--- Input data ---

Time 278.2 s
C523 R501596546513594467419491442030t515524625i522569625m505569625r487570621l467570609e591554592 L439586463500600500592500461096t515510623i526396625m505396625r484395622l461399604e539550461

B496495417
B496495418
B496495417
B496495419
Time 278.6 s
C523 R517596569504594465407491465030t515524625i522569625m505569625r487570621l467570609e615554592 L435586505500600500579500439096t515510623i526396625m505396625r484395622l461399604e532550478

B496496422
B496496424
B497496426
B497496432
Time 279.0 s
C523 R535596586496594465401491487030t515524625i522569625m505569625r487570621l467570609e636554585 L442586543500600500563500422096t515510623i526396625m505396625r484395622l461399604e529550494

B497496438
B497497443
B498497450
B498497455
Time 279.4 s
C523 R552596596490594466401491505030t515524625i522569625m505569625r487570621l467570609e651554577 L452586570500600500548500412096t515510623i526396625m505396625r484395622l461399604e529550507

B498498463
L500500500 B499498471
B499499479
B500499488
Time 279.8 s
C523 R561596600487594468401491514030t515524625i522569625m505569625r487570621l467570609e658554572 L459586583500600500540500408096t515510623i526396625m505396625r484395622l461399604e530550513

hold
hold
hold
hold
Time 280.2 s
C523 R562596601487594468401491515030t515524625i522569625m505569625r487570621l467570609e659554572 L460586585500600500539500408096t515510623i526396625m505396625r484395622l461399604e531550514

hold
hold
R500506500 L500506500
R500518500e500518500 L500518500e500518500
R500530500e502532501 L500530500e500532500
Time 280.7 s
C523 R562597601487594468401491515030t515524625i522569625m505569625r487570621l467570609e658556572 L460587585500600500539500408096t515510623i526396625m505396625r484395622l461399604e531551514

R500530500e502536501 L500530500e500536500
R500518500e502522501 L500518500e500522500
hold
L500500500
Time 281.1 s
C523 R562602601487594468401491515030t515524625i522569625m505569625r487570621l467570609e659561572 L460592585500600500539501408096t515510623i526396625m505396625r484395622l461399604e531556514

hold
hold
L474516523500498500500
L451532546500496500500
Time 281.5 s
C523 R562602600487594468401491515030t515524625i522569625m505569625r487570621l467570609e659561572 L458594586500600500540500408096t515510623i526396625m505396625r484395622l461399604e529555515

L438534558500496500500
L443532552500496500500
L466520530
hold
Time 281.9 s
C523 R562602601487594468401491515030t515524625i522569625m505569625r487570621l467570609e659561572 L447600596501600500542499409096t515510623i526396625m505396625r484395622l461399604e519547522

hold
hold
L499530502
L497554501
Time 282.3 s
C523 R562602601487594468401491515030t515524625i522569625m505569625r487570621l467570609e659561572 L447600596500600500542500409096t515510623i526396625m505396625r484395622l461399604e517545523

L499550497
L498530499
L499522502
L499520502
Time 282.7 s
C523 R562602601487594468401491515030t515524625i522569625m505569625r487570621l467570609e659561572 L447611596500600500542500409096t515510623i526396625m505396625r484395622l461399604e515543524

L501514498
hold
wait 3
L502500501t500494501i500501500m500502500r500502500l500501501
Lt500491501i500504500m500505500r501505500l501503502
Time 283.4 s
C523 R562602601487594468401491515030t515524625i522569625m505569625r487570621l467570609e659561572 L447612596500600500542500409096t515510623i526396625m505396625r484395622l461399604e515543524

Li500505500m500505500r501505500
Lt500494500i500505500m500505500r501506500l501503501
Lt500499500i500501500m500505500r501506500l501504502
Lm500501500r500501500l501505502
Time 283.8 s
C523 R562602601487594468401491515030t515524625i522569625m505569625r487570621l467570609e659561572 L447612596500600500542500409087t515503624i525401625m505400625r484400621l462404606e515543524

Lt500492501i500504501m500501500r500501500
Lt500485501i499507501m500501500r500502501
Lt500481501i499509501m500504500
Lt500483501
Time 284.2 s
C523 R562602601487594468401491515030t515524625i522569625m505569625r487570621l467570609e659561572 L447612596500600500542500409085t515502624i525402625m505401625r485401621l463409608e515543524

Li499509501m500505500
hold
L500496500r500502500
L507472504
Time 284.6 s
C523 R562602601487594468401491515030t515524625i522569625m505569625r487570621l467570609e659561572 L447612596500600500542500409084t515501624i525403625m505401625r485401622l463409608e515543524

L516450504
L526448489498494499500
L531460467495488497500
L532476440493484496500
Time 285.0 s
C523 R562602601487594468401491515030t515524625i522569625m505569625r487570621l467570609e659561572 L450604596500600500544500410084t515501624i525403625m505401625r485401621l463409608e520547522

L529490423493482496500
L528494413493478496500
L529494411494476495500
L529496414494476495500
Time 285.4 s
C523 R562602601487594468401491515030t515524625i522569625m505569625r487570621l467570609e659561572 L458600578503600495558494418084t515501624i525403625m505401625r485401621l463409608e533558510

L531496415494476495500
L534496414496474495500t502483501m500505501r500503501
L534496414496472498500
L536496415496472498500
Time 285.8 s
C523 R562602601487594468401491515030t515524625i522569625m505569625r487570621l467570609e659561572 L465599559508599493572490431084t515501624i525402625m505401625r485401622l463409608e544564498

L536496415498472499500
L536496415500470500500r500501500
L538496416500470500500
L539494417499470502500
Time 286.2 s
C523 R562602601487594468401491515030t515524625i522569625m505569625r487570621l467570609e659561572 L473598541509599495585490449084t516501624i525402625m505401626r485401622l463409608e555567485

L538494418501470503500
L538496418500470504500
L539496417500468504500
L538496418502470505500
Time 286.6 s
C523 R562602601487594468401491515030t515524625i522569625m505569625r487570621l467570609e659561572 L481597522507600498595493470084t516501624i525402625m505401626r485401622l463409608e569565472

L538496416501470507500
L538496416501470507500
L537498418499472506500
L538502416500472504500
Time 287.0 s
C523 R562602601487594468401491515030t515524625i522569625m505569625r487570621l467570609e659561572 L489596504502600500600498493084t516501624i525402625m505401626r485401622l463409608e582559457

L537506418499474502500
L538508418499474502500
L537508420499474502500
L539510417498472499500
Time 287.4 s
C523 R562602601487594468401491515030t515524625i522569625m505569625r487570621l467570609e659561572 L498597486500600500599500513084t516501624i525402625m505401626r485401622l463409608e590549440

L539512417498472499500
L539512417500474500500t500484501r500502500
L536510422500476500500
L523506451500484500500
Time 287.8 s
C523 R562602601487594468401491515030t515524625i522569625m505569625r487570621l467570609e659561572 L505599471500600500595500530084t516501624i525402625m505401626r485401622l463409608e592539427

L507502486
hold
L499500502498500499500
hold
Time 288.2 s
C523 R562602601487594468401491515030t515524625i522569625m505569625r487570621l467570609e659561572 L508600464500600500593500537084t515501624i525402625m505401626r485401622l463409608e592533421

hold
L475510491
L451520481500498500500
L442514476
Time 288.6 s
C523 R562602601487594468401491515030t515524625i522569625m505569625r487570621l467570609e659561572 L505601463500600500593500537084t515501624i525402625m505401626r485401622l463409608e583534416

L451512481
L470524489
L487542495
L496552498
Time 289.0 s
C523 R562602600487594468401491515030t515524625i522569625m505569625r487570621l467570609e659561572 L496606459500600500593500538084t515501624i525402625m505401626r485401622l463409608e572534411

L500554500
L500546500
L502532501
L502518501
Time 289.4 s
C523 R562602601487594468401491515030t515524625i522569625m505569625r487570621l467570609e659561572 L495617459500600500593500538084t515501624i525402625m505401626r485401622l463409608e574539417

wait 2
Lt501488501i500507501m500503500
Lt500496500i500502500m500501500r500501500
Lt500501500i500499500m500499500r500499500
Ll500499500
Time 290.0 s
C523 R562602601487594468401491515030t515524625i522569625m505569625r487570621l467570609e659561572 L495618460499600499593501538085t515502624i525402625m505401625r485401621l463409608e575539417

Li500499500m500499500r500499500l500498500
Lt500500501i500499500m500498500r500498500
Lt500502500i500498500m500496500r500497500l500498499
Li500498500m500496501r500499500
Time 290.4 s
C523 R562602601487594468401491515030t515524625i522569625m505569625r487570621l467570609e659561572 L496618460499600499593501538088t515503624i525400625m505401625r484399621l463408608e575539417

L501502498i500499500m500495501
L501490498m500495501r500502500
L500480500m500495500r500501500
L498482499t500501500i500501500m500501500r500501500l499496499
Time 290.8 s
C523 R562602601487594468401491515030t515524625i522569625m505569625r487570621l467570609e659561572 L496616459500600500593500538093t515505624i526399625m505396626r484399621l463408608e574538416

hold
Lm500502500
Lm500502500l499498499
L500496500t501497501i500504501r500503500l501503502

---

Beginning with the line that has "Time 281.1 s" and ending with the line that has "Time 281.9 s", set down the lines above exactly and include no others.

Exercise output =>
Time 281.1 s
C523 R562602601487594468401491515030t515524625i522569625m505569625r487570621l467570609e659561572 L460592585500600500539501408096t515510623i526396625m505396625r484395622l461399604e531556514

hold
hold
L474516523500498500500
L451532546500496500500
Time 281.5 s
C523 R562602600487594468401491515030t515524625i522569625m505569625r487570621l467570609e659561572 L458594586500600500540500408096t515510623i526396625m505396625r484395622l461399604e529555515

L438534558500496500500
L443532552500496500500
L466520530
hold
Time 281.9 s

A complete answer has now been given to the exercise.